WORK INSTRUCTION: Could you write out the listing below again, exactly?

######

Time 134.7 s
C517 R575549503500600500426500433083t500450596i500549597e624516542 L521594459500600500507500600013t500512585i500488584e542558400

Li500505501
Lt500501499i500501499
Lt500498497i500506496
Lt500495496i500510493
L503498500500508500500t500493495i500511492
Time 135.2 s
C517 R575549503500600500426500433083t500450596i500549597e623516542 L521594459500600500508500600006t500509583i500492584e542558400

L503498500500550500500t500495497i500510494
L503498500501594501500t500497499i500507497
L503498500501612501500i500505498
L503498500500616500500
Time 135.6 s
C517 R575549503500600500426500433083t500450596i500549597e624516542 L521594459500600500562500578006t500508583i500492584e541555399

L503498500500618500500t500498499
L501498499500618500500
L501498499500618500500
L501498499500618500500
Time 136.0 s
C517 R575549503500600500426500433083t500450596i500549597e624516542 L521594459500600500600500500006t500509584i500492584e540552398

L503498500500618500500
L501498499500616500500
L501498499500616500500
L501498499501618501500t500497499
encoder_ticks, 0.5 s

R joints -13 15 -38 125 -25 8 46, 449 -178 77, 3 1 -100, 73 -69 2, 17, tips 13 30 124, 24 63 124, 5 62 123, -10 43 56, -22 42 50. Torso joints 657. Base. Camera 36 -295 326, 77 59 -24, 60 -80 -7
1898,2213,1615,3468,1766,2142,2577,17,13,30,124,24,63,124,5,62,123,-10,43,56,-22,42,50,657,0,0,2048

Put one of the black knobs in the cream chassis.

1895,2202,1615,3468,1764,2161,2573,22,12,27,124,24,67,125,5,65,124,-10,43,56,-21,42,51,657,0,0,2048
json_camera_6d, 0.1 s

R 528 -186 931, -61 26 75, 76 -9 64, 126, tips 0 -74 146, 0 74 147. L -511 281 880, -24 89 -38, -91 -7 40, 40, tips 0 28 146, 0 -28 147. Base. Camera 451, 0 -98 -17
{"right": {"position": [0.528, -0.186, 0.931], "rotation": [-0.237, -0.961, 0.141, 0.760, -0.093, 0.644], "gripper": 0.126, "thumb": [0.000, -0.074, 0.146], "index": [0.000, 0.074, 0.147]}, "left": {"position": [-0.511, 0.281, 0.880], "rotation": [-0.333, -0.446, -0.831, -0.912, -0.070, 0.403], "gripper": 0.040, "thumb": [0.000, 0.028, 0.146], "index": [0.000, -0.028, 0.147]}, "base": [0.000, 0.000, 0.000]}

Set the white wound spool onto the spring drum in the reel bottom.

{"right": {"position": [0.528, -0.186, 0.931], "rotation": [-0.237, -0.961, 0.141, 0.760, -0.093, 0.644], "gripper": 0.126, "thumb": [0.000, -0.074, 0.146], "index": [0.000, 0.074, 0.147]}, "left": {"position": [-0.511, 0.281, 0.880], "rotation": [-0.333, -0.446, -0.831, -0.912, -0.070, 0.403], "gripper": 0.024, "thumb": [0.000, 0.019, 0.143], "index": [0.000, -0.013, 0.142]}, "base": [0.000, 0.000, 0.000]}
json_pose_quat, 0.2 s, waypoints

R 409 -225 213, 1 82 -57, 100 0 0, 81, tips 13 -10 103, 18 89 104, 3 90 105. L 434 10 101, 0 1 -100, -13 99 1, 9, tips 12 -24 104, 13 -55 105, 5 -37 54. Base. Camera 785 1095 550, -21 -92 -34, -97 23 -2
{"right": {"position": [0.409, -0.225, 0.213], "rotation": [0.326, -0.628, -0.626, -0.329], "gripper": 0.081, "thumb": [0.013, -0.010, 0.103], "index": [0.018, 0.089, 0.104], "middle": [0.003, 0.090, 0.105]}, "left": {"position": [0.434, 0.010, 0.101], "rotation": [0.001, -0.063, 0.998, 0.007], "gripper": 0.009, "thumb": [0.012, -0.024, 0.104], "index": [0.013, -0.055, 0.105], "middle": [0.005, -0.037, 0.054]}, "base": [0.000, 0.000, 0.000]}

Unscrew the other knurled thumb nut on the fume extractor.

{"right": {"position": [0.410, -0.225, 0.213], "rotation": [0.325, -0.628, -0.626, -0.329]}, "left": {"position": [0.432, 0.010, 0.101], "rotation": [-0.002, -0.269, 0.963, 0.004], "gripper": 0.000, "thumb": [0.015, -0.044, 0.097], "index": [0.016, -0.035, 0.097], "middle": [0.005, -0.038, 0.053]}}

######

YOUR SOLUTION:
Time 134.7 s
C517 R575549503500600500426500433083t500450596i500549597e624516542 L521594459500600500507500600013t500512585i500488584e542558400

Li500505501
Lt500501499i500501499
Lt500498497i500506496
Lt500495496i500510493
L503498500500508500500t500493495i500511492
Time 135.2 s
C517 R575549503500600500426500433083t500450596i500549597e623516542 L521594459500600500508500600006t500509583i500492584e542558400

L503498500500550500500t500495497i500510494
L503498500501594501500t500497499i500507497
L503498500501612501500i500505498
L503498500500616500500
Time 135.6 s
C517 R575549503500600500426500433083t500450596i500549597e624516542 L521594459500600500562500578006t500508583i500492584e541555399

L503498500500618500500t500498499
L501498499500618500500
L501498499500618500500
L501498499500618500500
Time 136.0 s
C517 R575549503500600500426500433083t500450596i500549597e624516542 L521594459500600500600500500006t500509584i500492584e540552398

L503498500500618500500
L501498499500616500500
L501498499500616500500
L501498499501618501500t500497499
encoder_ticks, 0.5 s

R joints -13 15 -38 125 -25 8 46, 449 -178 77, 3 1 -100, 73 -69 2, 17, tips 13 30 124, 24 63 124, 5 62 123, -10 43 56, -22 42 50. Torso joints 657. Base. Camera 36 -295 326, 77 59 -24, 60 -80 -7
1898,2213,1615,3468,1766,2142,2577,17,13,30,124,24,63,124,5,62,123,-10,43,56,-22,42,50,657,0,0,2048

Put one of the black knobs in the cream chassis.

1895,2202,1615,3468,1764,2161,2573,22,12,27,124,24,67,125,5,65,124,-10,43,56,-21,42,51,657,0,0,2048
json_camera_6d, 0.1 s

R 528 -186 931, -61 26 75, 76 -9 64, 126, tips 0 -74 146, 0 74 147. L -511 281 880, -24 89 -38, -91 -7 40, 40, tips 0 28 146, 0 -28 147. Base. Camera 451, 0 -98 -17
{"right": {"position": [0.528, -0.186, 0.931], "rotation": [-0.237, -0.961, 0.141, 0.760, -0.093, 0.644], "gripper": 0.126, "thumb": [0.000, -0.074, 0.146], "index": [0.000, 0.074, 0.147]}, "left": {"position": [-0.511, 0.281, 0.880], "rotation": [-0.333, -0.446, -0.831, -0.912, -0.070, 0.403], "gripper": 0.040, "thumb": [0.000, 0.028, 0.146], "index": [0.000, -0.028, 0.147]}, "base": [0.000, 0.000, 0.000]}

Set the white wound spool onto the spring drum in the reel bottom.

{"right": {"position": [0.528, -0.186, 0.931], "rotation": [-0.237, -0.961, 0.141, 0.760, -0.093, 0.644], "gripper": 0.126, "thumb": [0.000, -0.074, 0.146], "index": [0.000, 0.074, 0.147]}, "left": {"position": [-0.511, 0.281, 0.880], "rotation": [-0.333, -0.446, -0.831, -0.912, -0.070, 0.403], "gripper": 0.024, "thumb": [0.000, 0.019, 0.143], "index": [0.000, -0.013, 0.142]}, "base": [0.000, 0.000, 0.000]}
json_pose_quat, 0.2 s, waypoints

R 409 -225 213, 1 82 -57, 100 0 0, 81, tips 13 -10 103, 18 89 104, 3 90 105. L 434 10 101, 0 1 -100, -13 99 1, 9, tips 12 -24 104, 13 -55 105, 5 -37 54. Base. Camera 785 1095 550, -21 -92 -34, -97 23 -2
{"right": {"position": [0.409, -0.225, 0.213], "rotation": [0.326, -0.628, -0.626, -0.329], "gripper": 0.081, "thumb": [0.013, -0.010, 0.103], "index": [0.018, 0.089, 0.104], "middle": [0.003, 0.090, 0.105]}, "left": {"position": [0.434, 0.010, 0.101], "rotation": [0.001, -0.063, 0.998, 0.007], "gripper": 0.009, "thumb": [0.012, -0.024, 0.104], "index": [0.013, -0.055, 0.105], "middle": [0.005, -0.037, 0.054]}, "base": [0.000, 0.000, 0.000]}

Unscrew the other knurled thumb nut on the fume extractor.

{"right": {"position": [0.410, -0.225, 0.213], "rotation": [0.325, -0.628, -0.626, -0.329]}, "left": {"position": [0.432, 0.010, 0.101], "rotation": [-0.002, -0.269, 0.963, 0.004], "gripper": 0.000, "thumb": [0.015, -0.044, 0.097], "index": [0.016, -0.035, 0.097], "middle": [0.005, -0.038, 0.053]}}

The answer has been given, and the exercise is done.